Le Roi indien, cette fois, ne répondit plus aux regards suppliants que lui lançait Tommy.
Akoun fit un pas vers Porportuk. Mais, tandis qu’un dernier et vain colloque s’engageait entre Tommy et le Roi indien, qui se refusait à aller plus outre, El-Sou, avec anxiété, lui envoya un de ses vieux esclaves, qui parla tout bas au jeune homme.
— Une fois, deux fois, trois fois ? proclama Tommy. Adjugé ! Adjugé à Porportuk, pour vingt-six mille dollars !
Porportuk, inquiet, observait Akoun. Chacun, dans la foule, attendait. Mais Akoun ne fit aucun geste.
— Qu’on apporte les balances ! dit El-Sou.
— Je paierai chez moi, déclara Porportuk.
— Qu’on apporte les balances ! répéta El-Sou. Le paiement se fera ici, en public, devant tous.

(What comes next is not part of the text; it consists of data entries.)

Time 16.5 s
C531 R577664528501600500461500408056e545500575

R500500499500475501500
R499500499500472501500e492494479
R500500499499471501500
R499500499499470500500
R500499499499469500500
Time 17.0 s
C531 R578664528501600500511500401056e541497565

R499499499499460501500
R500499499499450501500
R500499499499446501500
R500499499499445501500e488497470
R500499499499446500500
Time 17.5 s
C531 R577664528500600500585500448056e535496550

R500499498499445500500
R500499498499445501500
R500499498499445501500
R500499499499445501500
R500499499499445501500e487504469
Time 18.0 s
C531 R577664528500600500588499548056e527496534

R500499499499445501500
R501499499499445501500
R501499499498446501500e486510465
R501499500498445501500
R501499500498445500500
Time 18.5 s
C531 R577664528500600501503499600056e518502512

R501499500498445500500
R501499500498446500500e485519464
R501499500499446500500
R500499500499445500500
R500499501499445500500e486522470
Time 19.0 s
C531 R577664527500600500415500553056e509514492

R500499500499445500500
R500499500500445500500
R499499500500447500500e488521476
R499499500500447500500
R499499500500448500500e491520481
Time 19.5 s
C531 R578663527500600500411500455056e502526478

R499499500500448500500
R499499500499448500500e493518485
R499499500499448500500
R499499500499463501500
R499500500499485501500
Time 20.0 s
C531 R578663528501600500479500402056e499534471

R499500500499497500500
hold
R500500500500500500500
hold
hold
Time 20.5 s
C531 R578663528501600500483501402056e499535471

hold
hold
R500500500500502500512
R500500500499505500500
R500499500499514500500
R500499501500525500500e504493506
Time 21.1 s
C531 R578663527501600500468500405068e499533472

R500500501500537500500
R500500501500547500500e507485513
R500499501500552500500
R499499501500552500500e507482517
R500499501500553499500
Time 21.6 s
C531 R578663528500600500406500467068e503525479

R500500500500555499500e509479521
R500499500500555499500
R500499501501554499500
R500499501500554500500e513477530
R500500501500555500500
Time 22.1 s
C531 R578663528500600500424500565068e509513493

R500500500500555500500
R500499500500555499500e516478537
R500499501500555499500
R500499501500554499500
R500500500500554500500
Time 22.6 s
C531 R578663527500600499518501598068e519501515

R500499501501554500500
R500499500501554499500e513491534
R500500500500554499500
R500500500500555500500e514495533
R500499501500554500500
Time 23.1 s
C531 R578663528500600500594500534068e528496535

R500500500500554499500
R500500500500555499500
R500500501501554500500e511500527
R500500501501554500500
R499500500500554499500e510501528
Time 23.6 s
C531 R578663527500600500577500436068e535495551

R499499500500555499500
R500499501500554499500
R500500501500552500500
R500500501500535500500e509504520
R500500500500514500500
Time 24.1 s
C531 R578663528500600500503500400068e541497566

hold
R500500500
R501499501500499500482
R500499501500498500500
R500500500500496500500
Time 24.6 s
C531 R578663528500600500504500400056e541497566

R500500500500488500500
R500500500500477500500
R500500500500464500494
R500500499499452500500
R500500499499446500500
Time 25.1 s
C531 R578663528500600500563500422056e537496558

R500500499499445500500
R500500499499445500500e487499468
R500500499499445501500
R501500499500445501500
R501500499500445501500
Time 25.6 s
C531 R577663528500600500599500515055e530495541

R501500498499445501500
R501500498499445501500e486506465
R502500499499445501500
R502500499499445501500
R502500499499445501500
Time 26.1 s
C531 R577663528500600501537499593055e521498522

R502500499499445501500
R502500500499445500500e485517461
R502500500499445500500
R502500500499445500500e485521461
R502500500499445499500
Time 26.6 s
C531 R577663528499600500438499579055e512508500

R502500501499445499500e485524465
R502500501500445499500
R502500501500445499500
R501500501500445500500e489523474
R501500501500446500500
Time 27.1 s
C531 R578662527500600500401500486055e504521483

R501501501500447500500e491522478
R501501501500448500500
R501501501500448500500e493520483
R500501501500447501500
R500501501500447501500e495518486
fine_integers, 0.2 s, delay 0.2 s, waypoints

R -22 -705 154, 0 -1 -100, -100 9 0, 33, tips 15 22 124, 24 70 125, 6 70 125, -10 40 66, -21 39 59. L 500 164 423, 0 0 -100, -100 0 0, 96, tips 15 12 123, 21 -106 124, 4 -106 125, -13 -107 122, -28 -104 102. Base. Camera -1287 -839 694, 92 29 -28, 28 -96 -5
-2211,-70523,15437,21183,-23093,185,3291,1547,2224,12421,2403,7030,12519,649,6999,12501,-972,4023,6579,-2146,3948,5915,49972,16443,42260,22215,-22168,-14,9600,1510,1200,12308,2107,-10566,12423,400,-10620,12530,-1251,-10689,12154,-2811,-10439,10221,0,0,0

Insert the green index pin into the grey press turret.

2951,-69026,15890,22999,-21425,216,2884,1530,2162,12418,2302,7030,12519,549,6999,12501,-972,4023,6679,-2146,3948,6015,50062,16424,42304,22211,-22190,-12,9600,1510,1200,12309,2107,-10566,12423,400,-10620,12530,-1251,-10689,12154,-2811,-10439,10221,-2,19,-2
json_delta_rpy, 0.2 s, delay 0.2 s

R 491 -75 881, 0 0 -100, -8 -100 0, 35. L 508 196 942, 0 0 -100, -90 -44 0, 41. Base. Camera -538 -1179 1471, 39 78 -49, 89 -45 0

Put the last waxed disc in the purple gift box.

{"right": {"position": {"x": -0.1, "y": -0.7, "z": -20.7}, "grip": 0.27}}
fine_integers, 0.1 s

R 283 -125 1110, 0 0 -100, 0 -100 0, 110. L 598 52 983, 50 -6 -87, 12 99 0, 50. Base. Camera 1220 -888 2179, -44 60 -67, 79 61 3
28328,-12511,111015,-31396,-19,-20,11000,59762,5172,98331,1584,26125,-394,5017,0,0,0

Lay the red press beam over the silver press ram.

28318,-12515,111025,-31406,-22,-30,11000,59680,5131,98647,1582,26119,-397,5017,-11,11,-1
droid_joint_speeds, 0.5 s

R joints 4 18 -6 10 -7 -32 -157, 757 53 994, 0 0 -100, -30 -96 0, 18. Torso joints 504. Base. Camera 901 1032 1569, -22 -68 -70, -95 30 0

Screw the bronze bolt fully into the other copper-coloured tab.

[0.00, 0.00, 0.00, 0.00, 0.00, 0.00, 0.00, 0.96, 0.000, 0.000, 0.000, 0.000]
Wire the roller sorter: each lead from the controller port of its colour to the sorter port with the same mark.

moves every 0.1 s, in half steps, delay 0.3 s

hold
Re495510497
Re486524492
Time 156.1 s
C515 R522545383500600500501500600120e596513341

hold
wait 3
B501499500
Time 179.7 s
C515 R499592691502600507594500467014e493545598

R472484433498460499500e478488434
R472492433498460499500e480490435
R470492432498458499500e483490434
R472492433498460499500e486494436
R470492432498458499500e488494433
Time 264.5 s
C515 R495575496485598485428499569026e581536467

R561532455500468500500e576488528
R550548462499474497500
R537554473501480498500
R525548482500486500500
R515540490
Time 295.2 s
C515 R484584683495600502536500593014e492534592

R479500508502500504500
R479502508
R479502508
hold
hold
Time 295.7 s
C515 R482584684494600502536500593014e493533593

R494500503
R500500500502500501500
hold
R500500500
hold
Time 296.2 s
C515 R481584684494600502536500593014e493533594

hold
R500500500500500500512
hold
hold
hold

On alla quérir au Poste les balances qui servaient au pesage de l’or, tandis que Porportuk se rendait chez lui et en revenait bientôt, accompagné d’un homme qui portait sur son épaule un sac de peau d’élan, bourré de la précieuse poussière. Dans sa main opposée, il tenait un fusil. Porportuk ne quittait pas Akoun du regard.
— Voici, dit Porportuk, toutes mes notes et factures diverses, et aussi toutes les hypothèques. Il y en a pour quinze mille neuf cent soixante-sept dollars et soixante-quinze cents.
El-Sou prit les papiers et les passa à Tommy.
— Je les accepte pour seize mille dollars, dit-elle.
— Cela fait, déclara Tommy, un reliquat de dix mille dollars, qui doivent être payés, en or, à ma cliente.
Porportuk acquiesça et dénoua le sac. El-Sou, debout au bord du fleuve, déchira les papiers en menus morceaux, et envoya voltiger ceux-ci sur le Yukon. Puis la pesée d’or commença.
— Il est bien entendu, dit Porportuk à Tommy qui ajustait les balances, que l’once est comptée à dix-sept dollars...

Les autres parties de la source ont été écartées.